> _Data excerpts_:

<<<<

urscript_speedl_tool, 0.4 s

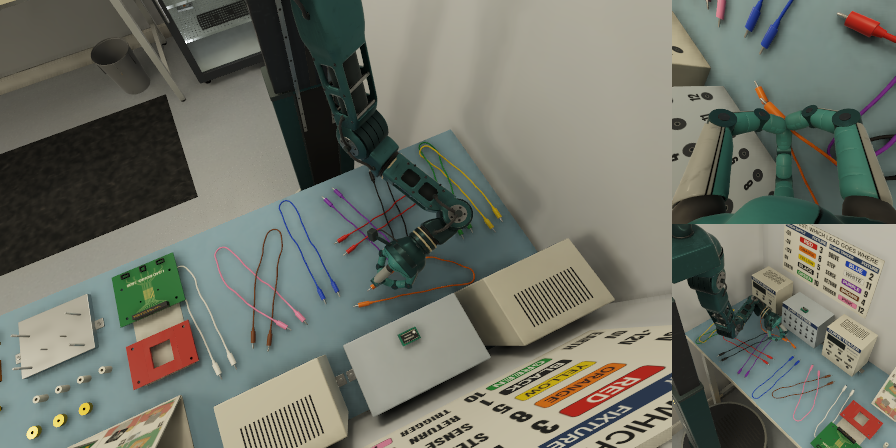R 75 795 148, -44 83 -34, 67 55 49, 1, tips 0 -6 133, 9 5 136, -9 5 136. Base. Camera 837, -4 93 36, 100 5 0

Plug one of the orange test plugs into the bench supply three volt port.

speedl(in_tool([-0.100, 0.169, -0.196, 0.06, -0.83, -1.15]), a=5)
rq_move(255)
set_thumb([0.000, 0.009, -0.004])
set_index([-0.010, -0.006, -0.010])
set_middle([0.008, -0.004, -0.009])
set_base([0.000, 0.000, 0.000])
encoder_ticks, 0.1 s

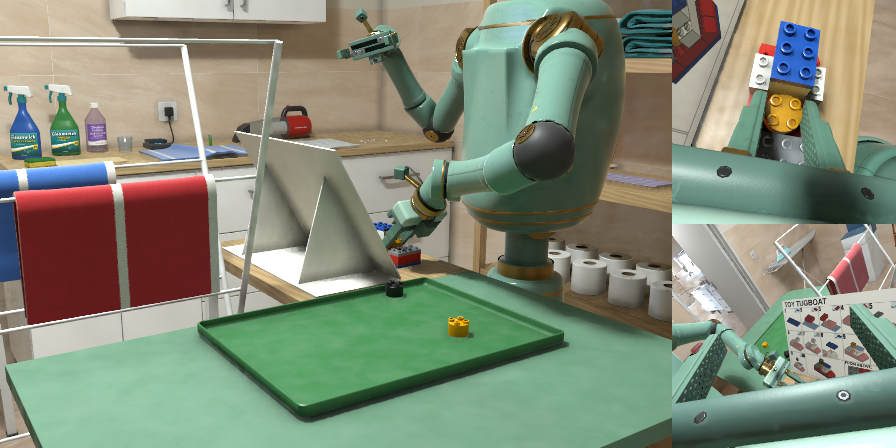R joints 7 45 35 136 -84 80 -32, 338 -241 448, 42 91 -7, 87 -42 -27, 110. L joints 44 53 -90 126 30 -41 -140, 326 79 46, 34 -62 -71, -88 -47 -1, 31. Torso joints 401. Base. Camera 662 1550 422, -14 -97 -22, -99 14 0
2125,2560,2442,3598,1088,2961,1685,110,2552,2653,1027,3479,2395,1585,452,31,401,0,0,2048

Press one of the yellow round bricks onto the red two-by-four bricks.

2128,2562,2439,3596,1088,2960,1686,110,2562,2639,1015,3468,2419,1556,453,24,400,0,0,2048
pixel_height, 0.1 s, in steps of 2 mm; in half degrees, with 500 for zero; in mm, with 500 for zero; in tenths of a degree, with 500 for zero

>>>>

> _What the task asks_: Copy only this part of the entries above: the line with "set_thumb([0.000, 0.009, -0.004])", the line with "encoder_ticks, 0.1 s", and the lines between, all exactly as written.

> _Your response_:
set_thumb([0.000, 0.009, -0.004])
set_index([-0.010, -0.006, -0.010])
set_middle([0.008, -0.004, -0.009])
set_base([0.000, 0.000, 0.000])
encoder_ticks, 0.1 s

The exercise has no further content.